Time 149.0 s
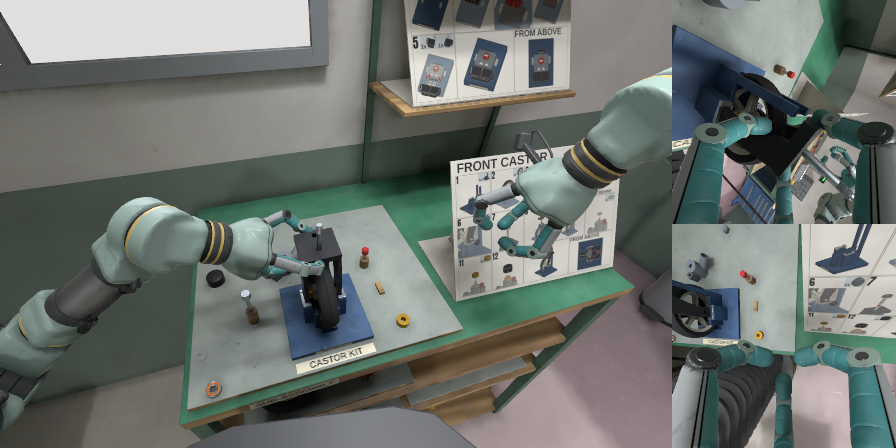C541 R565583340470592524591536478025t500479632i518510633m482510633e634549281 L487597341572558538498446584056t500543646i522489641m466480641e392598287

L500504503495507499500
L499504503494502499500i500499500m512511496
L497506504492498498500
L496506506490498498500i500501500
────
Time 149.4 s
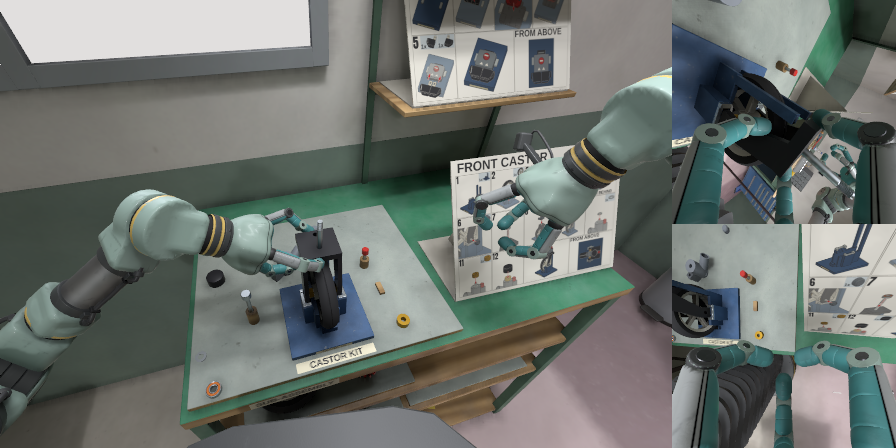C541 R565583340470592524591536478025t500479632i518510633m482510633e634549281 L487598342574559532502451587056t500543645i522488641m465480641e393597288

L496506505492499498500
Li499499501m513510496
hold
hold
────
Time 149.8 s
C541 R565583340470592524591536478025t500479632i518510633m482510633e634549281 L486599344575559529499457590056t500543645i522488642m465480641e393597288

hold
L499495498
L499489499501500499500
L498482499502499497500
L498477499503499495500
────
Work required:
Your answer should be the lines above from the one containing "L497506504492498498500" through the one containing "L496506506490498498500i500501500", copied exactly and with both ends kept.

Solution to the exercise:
L497506504492498498500
L496506506490498498500i500501500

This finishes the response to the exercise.